Re: StopWords problem

Posted by Liaqat Ali <li...@gmail.com>.

Doron Cohen wrote:
> On Dec 27, 2007 11:49 AM, Liaqat Ali <li...@gmail.com> wrote:
>
>   
>> I got your point. The program given does not give not any error during
>> compilation and it is interpreted well. But the it does not create any
>> index. when the StandardAnalyzer() is called without Stopwords list it
>> works well, but when the list of stop words is passed as an argument,
>> then it does not.
>>     
>
>
> Hi Liaqat, I am confused, are you saying that the program creates no
> index when stopwords are used?
>
> All this time I thought the problem you get is that stopwords are indexed
> as if they were regular words, but now you say no index is created..
>
> Is there any exception thrown?
> Do you see that there is no index to be found on the file system?
> Or do you mean after closing the IndexWriter and opening an
> IndexReader or IndexSearcher its numDocs is 0?
> Or perhaps the index contains documents but your query search
> finds nothing?
>
> Again, a stand-alone Java program that demonstrates the problem
> would be best and save your time and others.
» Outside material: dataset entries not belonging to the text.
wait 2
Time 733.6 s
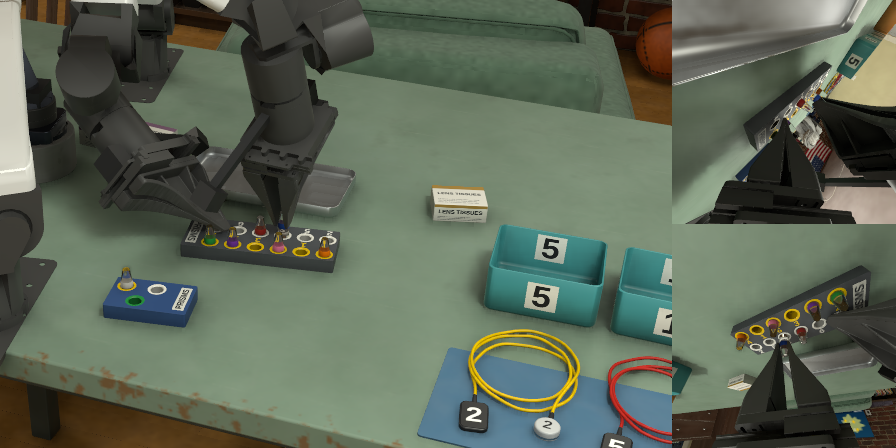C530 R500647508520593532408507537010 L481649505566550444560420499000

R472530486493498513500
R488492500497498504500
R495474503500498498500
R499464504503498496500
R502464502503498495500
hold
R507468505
Lucene's Junit
> tests are good examples of short programs that demonstrate
> a problem, and fails unless the problem is fixed.
>
> Regards, Doron
>
>   
Thanks alot Doron,  I was confused too, the index i thought was created 
by previous program. But this time when I run this program  (with 
stopwords as a argument), then it does not create index in the given 
directory, there is nothing inside the specified directory.
There is no error during compilation or during interpretation. And I am 
using LUKE for retrieval. So kindly suggest some guidelines.

Regards,
Liaqat

---------------------------------------------------------------------
To unsubscribe, e-mail: java-user-unsubscribe@lucene.apache.org
For additional commands, e-mail: java-user-help@lucene.apache.org

Re: StopWords problem

Posted by Doron Cohen <cd...@gmail.com>.

On Dec 27, 2007 11:49 AM, Liaqat Ali <li...@gmail.com> wrote:

> I got your point. The program given does not give not any error during
> compilation and it is interpreted well. But the it does not create any
> index. when the StandardAnalyzer() is called without Stopwords list it
> works well, but when the list of stop words is passed as an argument,
> then it does not.

Hi Liaqat, I am confused, are you saying that the program creates no
index when stopwords are used?

All this time I thought the problem you get is that stopwords are indexed
as if they were regular words, but now you say no index is created..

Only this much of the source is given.